Les États-Unis ont intensifié leur soutien financier et opérationnel dans la lutte contre l’épidémie d’Ebola en Afrique centrale. Selon un point publié le 3 juin 2026 par le Département d’État américain, les enveloppes d’aide extérieure mobilisées pour appuyer la réponse sanitaire ont désormais dépassé 162 millions USD, en coordination avec les Centres pour le contrôle et la prévention des maladies (CDC) et plusieurs partenaires régionaux, dont la République démocratique du Congo et l’Ouganda.
Cette mobilisation s’inscrit dans une dynamique de riposte rapide visant à limiter la propagation du virus et à renforcer les capacités sanitaires des pays touchés. Au-delà du chiffre, Washington insiste sur la continuité de son engagement humanitaire dans une région déjà confrontée à d’importants défis sanitaires et sécuritaires.
« À ce jour, le montant des enveloppes d’aide extérieure annoncées par le département d’État des États-Unis pour lutter contre l’épidémie a dépassé 162 millions de dollars. Le département d’État a rapidement mis en place six centres de soins spécialisés dans la lutte contre Ebola et soutient des dizaines de centres sanitaires afin de dépister les cas potentiels et de transporter et traiter les cas confirmés. L’aide américaine à la lutte contre Ebola s’ajoute à l’aide sanitaire importante déjà apportée par les États-Unis dans les pays touchés à la lutte contre le VIH, la tuberculose, le paludisme et à d’autres domaines de santé », a indiqué le département d’Etats américain.
Dans les zones affectées, l’appui américain se matérialise par la mise en place de centres spécialisés dans la prise en charge des cas suspects et confirmés, ainsi que par le soutien à des dizaines de structures sanitaires chargées du dépistage et de l’orientation des patients.
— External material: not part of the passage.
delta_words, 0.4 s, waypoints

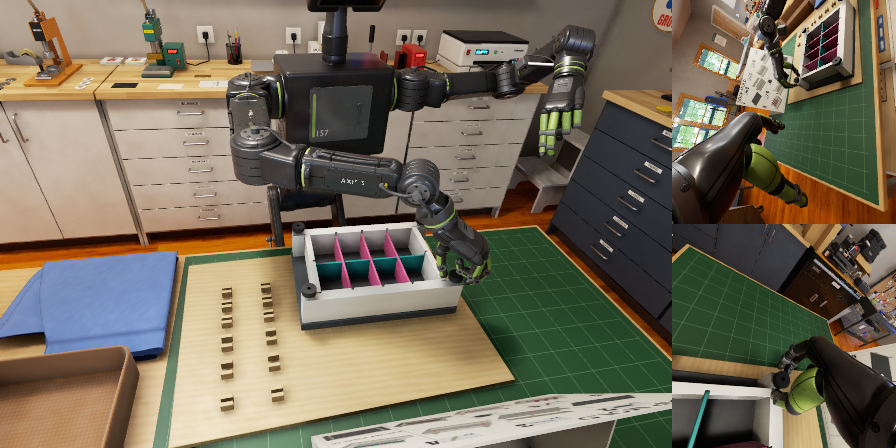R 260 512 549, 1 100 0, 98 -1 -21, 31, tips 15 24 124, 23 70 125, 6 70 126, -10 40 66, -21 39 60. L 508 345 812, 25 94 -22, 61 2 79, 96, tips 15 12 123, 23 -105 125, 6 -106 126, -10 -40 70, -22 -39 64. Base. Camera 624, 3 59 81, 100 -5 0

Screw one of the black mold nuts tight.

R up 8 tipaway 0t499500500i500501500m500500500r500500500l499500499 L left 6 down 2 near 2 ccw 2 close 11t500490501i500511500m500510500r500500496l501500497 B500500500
Six centres dédiés à Ebola ont été déployés, en plus d’unités de traitement et de centres de transit qui permettent d’isoler les cas et de limiter la transmission communautaire.
Au début de la réapparition de cette épidémie, Washington avait annoncé 13,5 millions USD, ensuite avait ajouté 80 millions USD dans le cadre de la riposte.
Sur le terrain, les partenaires financés par les États-Unis multiplient les actions de proximité. En République démocratique du Congo, l’organisation FHI 360 participe notamment au renforcement des capacités de diagnostic, à la formation du personnel de laboratoire et à l’acheminement des échantillons vers les structures spécialisées. Cette décentralisation des analyses vise à réduire les délais entre la collecte des prélèvements et leur traitement, un facteur jugé déterminant dans la maîtrise de l’épidémie.
« Au-delà de l’aide sanitaire, le département d’État fournit également 350 millions de dollars par le biais des fonds communs de l’OCHA à la RDC, au Soudan du Sud et à l’Ouganda pour des opérations humanitaires, dans le cadre d’un financement américain supplémentaire de 1,8 milliard de dollars accordé à l’OCHA et annoncé le 14 mai » ajoute le département.
La dimension communautaire occupe également une place centrale dans la riposte. Toujours selon les acteurs impliqués, des relais locaux, des leaders religieux et des organisations de jeunes sont mobilisés pour diffuser des messages de prévention, combattre les rumeurs et encourager l’adhésion aux mesures sanitaires. Des campagnes radiophoniques en français et en swahili sont diffusées afin de toucher les populations les plus exposées.
Un acteur humanitaire engagé dans la communication sur les risques explique que l’enjeu dépasse la seule information médicale.
« Il ne s’agit pas uniquement de transmettre des consignes, mais de rétablir la confiance entre les communautés et les équipes de santé. Sans cette confiance, la riposte perd en efficacité », confie-t-il.